私はどこからともなくお茶と苺を出してサーバルの上で食べ始める。その異様な風景に一同言葉を無くしているわね。
ふふっ、会議は煮詰まっているようだしそろそろいいかしら?
私は微笑みながらサーバルの口に苺を一つ放り込む。
「会議を続けよ。ワシは少し席を外す」
もぐもぐしながらも無表情で私をお姫様抱っこし、部屋を出るサーバル。
ふふっ、思っていたよりサーバルは華奢なのね。
彼の執務室に入ると、そっと私をソファへ座らせてからサーバルは向かいの席に座る。
「元気だったかしら? カインの葬式以来ね」
「父上っ、父上はあれからどうなったのですか!?」
やはりあの時、サーバルは私たちに気づいていたようね。サーバルはカインを心配しているようで前のめりになって聞いてきた。

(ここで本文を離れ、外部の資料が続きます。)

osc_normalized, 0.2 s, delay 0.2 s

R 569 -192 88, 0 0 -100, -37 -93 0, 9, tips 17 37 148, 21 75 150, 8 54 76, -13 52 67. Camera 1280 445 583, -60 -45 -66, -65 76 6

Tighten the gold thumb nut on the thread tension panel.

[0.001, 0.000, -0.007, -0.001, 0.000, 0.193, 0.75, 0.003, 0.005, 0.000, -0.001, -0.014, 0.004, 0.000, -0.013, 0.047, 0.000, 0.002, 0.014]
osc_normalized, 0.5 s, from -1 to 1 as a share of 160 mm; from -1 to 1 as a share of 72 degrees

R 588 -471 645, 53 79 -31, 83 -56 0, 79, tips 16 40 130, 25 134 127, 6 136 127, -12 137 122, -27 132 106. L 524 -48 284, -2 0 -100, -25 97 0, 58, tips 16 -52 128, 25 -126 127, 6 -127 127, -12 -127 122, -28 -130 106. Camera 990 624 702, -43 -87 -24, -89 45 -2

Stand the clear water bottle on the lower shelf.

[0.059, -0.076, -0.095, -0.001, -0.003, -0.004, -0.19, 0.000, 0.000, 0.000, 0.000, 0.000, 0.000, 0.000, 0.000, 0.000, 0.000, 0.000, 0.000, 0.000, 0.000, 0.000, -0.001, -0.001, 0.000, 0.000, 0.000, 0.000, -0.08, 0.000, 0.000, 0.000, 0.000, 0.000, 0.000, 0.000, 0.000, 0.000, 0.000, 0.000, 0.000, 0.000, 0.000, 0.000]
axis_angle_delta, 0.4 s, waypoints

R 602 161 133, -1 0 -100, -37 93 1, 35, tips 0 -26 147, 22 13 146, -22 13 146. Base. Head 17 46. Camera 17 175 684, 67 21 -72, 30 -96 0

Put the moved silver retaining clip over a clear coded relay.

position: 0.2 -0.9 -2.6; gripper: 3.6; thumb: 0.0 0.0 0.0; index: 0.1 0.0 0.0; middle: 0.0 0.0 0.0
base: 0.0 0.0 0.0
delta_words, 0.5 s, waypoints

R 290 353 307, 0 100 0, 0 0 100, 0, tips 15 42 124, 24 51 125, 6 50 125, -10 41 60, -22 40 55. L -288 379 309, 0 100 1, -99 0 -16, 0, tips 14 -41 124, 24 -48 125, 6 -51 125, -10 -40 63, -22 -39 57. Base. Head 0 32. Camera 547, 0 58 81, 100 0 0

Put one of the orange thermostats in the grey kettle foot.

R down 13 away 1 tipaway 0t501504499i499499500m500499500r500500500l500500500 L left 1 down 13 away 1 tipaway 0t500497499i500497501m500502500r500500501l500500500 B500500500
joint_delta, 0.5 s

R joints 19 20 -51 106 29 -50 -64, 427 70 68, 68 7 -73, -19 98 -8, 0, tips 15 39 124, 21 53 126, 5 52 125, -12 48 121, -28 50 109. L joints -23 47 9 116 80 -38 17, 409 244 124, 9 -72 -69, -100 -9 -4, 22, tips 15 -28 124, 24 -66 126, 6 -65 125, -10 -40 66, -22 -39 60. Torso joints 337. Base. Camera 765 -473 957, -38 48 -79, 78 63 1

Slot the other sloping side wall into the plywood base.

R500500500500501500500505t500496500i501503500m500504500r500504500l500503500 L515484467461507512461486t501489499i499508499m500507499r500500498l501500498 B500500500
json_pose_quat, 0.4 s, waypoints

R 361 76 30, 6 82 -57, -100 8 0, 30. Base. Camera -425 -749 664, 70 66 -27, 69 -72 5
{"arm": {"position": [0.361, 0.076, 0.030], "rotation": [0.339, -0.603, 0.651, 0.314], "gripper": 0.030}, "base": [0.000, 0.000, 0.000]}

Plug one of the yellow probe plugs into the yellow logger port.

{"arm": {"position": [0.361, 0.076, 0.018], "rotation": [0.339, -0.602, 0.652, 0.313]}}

「あらあら、そんなに焦らないで? カインはね、元気よ? 今はちょーっと死にかけているかもしれないわね。葬式の時に会ったでしょう? ふふっ、あの時はとっても楽しかったわ」
「父上はもう帰って来ないのですか?」
サーバルは父に捨てられた子供のように目で私を見つめる。
「カインは寿命を全うしたのよ? 偶に私と一緒に覗きに来る事があっても、国に戻る事は無いわ」
「……そうですね。たしかに医師からはもってあと数日だと言われていた。貴方は父上の妻なのですか?」
「さあ? よく分からないわ、その質問。私はここに来た理由はお願いがあってきたのよ? カインの事ではないわ」
「願いとは何でしょうか?」
私はパチンと指を鳴らし紅茶を出す。
「この紅茶、美味しいでしょう? カインが私の為に淹れてくれるの」
サーバルは目の前に出されたお茶を確かめるよう口に含ませる。
「ニンフの森の側にある教会と酒場に居る人達を全て確保してきて?」
「また突然。なぜですか?」
「犯罪者を精霊王に差し出すためよ? そうねぇ、報酬としてサーバルの息子に家庭教師を連れてきてあげてもいいわ」
「それは報酬なのでしょうか?」
サーバルは眉を顰め、私の提案にいまいち乗り気ではないようだ。
「あら? 貴方は気付いていないの? 息子の事よ? このままでは王太子になれないのは分かっているのに?」
サーバルは思うところがあるのかグッと押し黙った。
「カインにはガロンが付いていたでしょう?」
「ええ、幼い頃、ガロン殿がいつも父の側に居たのは知っています」
「カインは家族を失い、一人で賢王として国を繁栄させることが出来たわ」
「そうですね」
「このままだとサーバルの代でまた王族殺しが起こっても可笑しくはないでしょうねぇ」
「……」
意味深な言葉を出し、サーバルの反応を窺う。サーバルはカインの苦労を知っているのだろう。彼が胸ポケットに挿してある万年筆はカインの父の物だ。